さらに、ドアの開く向き(左開き・右開き)も重要なチェックポイントです。設置場所の左右どちらに壁や家具があるかによって、使いやすい開き方向は変わってきます。同じシリーズでも左開きのみのモデルと、左右選べるモデルがあるので、購入前に必ず確認しましょう。
「搬入経路」は家の中の道すべてをチェック
設置場所に置けても、そこまで運び込めなければ意味がありません。この搬入経路の確認こそ、最も見落とされやすいポイントです。

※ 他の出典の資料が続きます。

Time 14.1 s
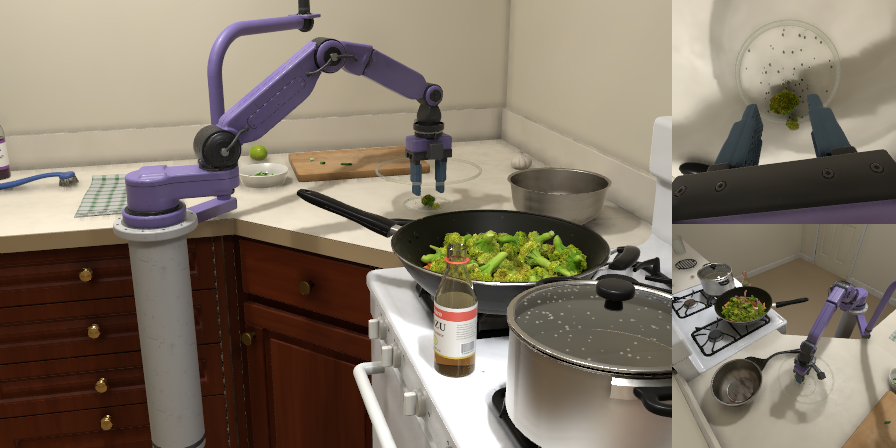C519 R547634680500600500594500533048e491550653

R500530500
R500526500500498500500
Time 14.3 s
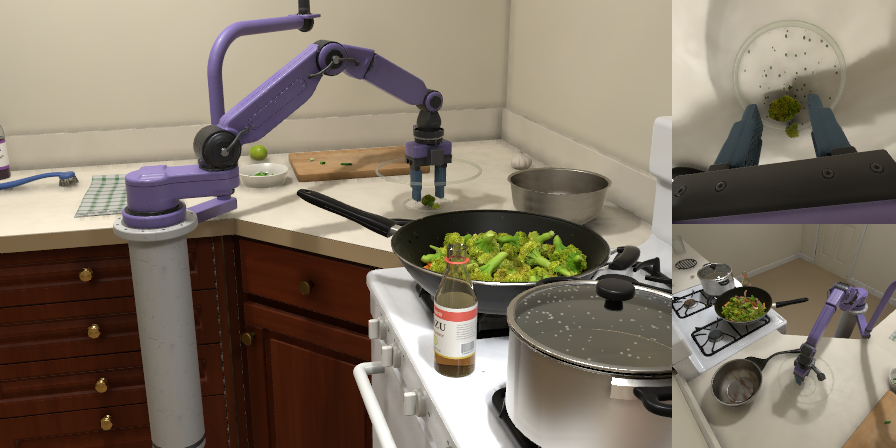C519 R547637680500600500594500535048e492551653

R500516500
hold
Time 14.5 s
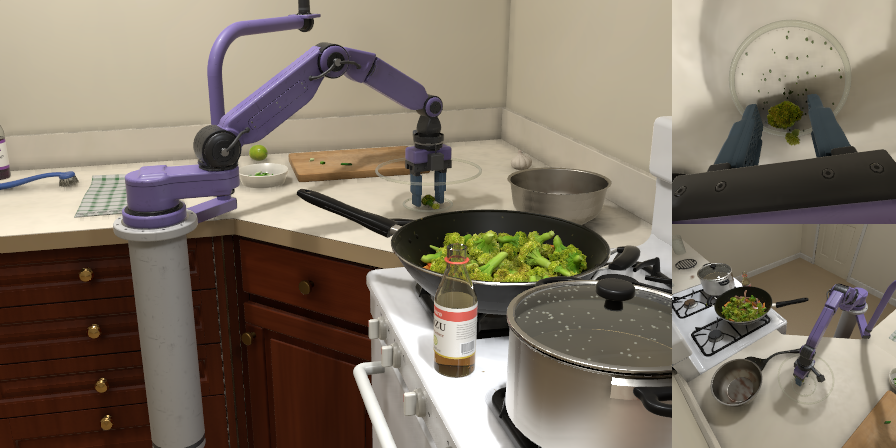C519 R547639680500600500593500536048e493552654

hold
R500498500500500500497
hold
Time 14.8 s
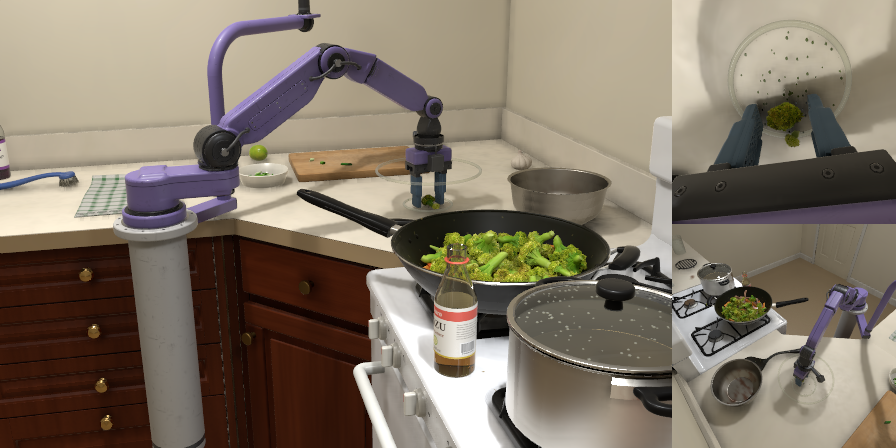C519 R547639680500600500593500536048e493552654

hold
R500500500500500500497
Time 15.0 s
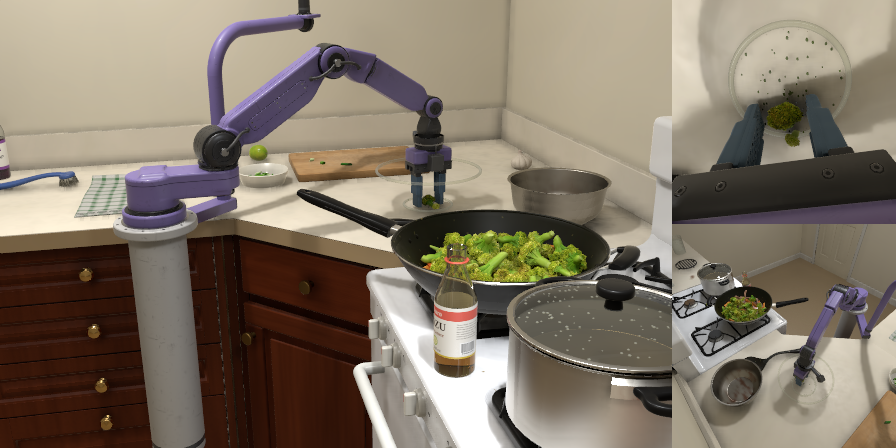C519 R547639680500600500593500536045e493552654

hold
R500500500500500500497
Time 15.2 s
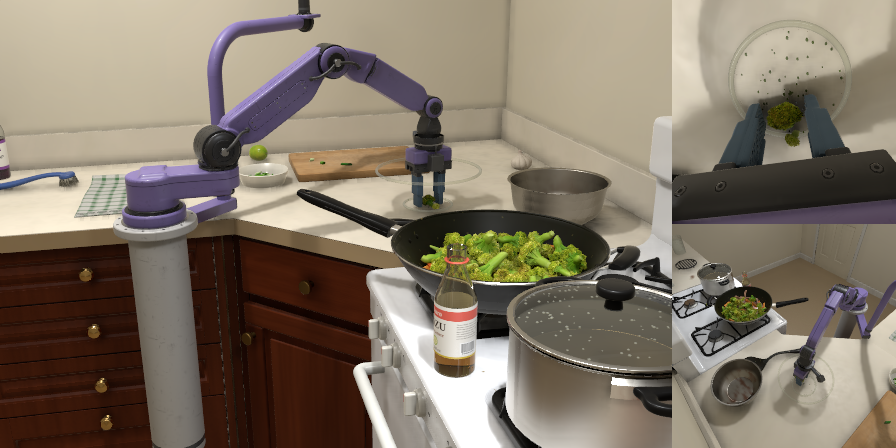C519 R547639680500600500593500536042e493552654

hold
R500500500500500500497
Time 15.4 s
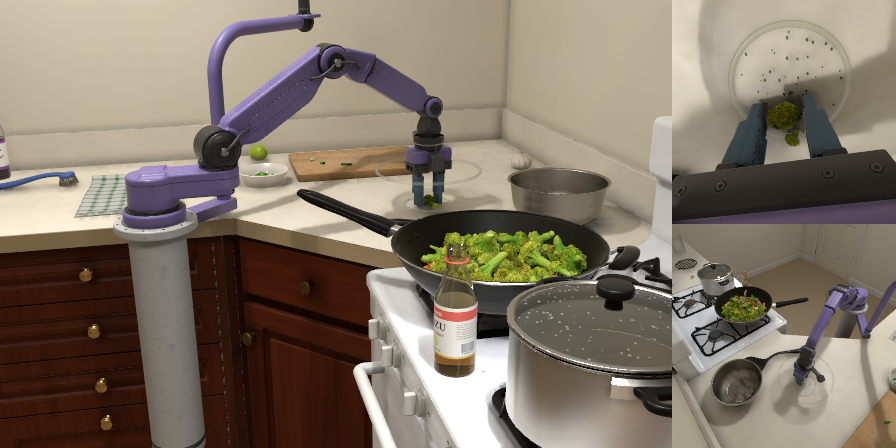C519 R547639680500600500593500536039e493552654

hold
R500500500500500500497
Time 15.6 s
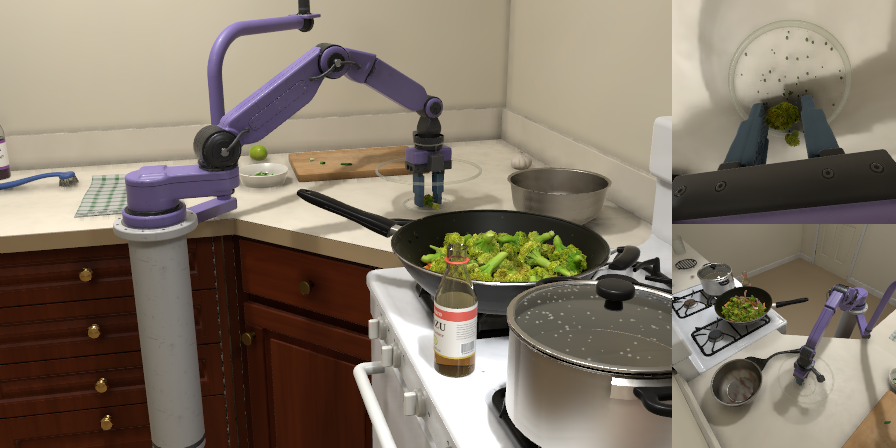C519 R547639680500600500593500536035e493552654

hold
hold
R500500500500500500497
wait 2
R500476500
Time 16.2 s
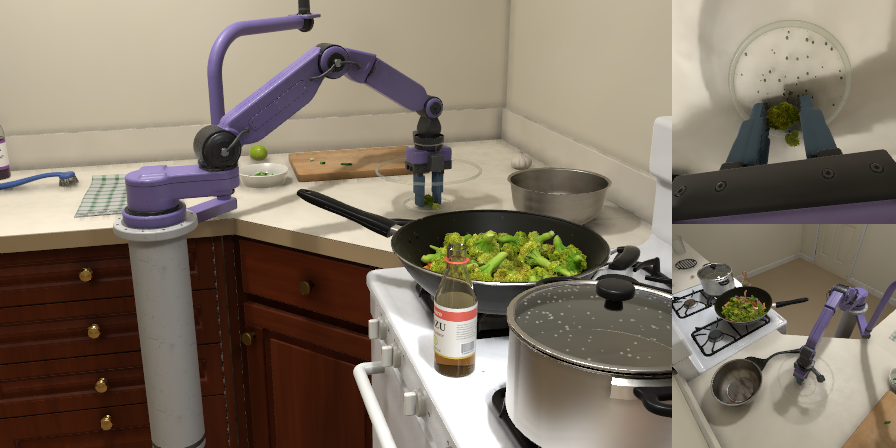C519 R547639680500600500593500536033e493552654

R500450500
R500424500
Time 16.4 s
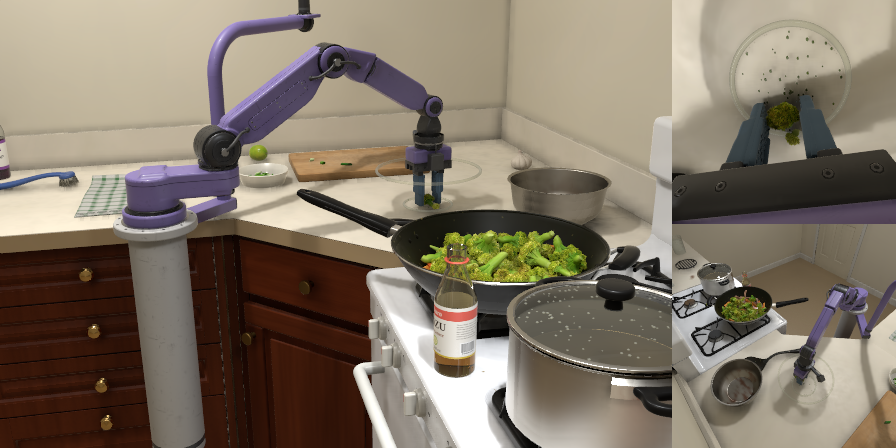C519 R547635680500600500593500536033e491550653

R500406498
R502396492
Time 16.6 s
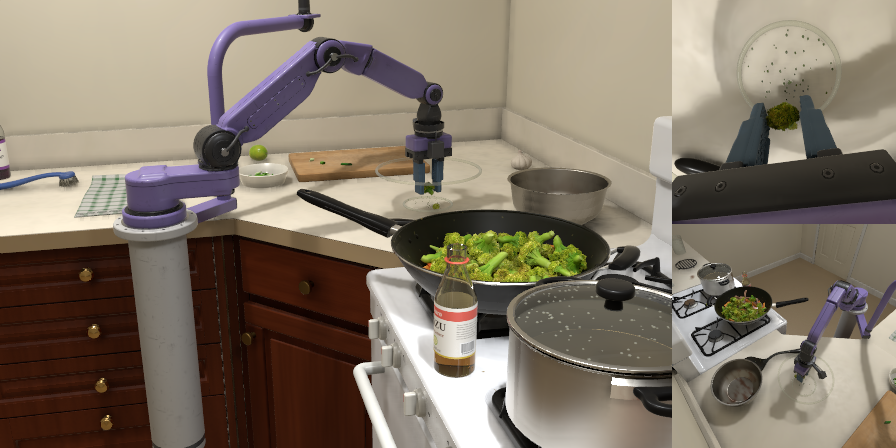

チェックすべきは、玄関、廊下、階段、エレベーター、そして脱衣所の入り口まで、洗濯機が通過するすべての経路です。目安として、洗濯機本体の手掛け部分を含めた幅として「本体幅+10cm程度」の余裕が必要とされています。特にマンションの場合はエレベーターのサイズや、廊下の曲がり角の余裕も確認しておいてください。折り返し階段や、らせん階段のような特殊な構造の住居では、そもそも搬入できないケースもあるので注意が必要です。
新聞紙でシミュレーションする裏技
「採寸だけだとイメージが湧かない」という方には、新聞紙を使ったシミュレーションがおすすめです。購入したい洗濯機の寸法に合わせて新聞紙を折りたたみ、実際に置きたいスペースに置いてみたり、搬入経路の曲がり角を通せるか試してみたりする方法です。文字だけの採寸より、実際に「これくらいの大きさか」と体感できるので、判断に迷ったときにはぜひ試してみてください。
購入前チェックリスト、まとめて確認しましょう
最後に、販売店に相談する前にご自宅で確認しておきたい項目を整理します。
- 防水パンの外寸・内寸(パナソニックの標準は外寸640×640mm、内寸幅590mm以上)
- 排水口の位置と、排水パイプの高さ
- 蛇口までの高さ(110cm未満なら要注意)
- 蛇口の形状(洗濯機用水栓かどうか)
- ドアを開いたときの通路幅、開閉スペース
- ドアの開く向き(左開き・右開き)が設置場所に合っているか
- 洗剤ケースのフタを開けるための上方スペース
- 玄関・廊下・階段・エレベーターなど搬入経路すべての幅
これらをメジャーで測って数値化しておけば、家電量販店のスタッフに相談する際もスムーズに話が進みます。実際、測ってみたら「意外と置けた」というケースも多いんです。逆に「置けると思っていたのに無理だった」という後悔を防ぐためにも、この確認作業だけは購入前に必ず済ませておいてください。
20万円を超える買い物だからこそ、最後の最後で悲しい思いをしてほしくありません。メジャー片手に、ぜひ今日中に確認してみてくださいね。